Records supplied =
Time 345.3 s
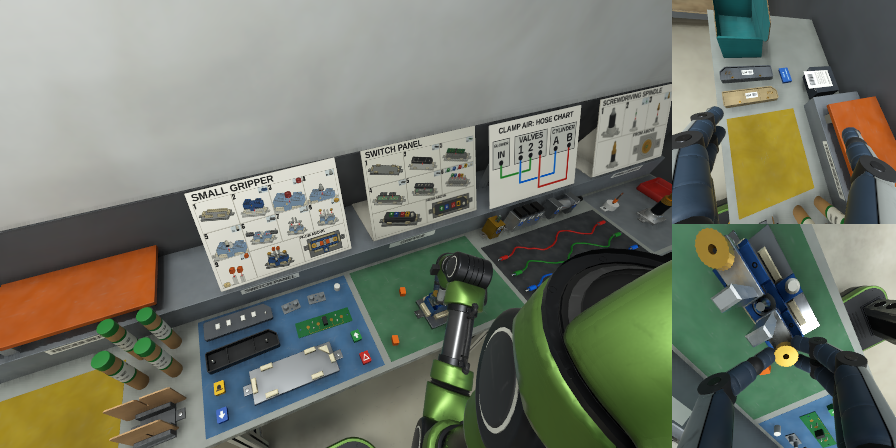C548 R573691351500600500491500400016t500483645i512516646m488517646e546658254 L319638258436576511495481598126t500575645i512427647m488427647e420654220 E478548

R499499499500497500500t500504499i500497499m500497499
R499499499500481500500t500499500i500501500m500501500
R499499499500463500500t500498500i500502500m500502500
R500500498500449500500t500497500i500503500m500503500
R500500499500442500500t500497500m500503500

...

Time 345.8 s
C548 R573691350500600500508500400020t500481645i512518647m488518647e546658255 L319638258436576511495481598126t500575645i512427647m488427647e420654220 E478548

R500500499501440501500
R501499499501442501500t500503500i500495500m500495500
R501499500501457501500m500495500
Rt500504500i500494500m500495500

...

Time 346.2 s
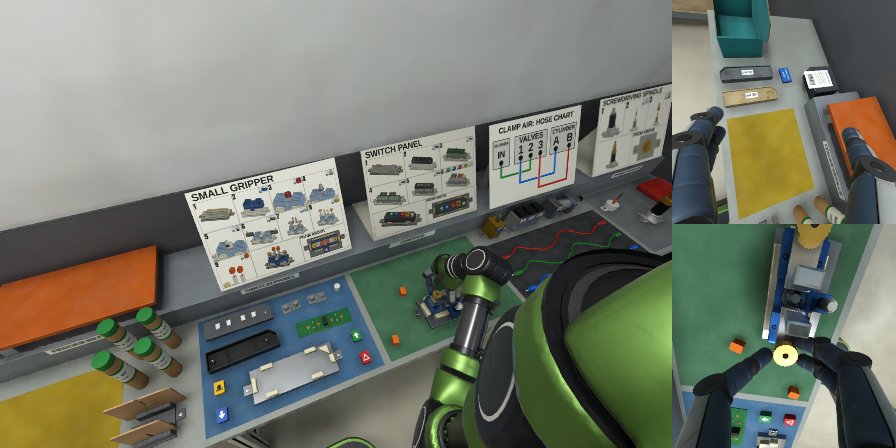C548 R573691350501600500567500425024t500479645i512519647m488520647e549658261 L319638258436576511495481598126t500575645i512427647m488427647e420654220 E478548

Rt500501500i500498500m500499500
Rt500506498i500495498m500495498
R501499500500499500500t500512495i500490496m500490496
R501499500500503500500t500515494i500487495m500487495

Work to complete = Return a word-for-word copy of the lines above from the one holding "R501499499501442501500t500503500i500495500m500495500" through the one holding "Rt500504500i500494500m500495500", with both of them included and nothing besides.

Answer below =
R501499499501442501500t500503500i500495500m500495500
R501499500501457501500m500495500
Rt500504500i500494500m500495500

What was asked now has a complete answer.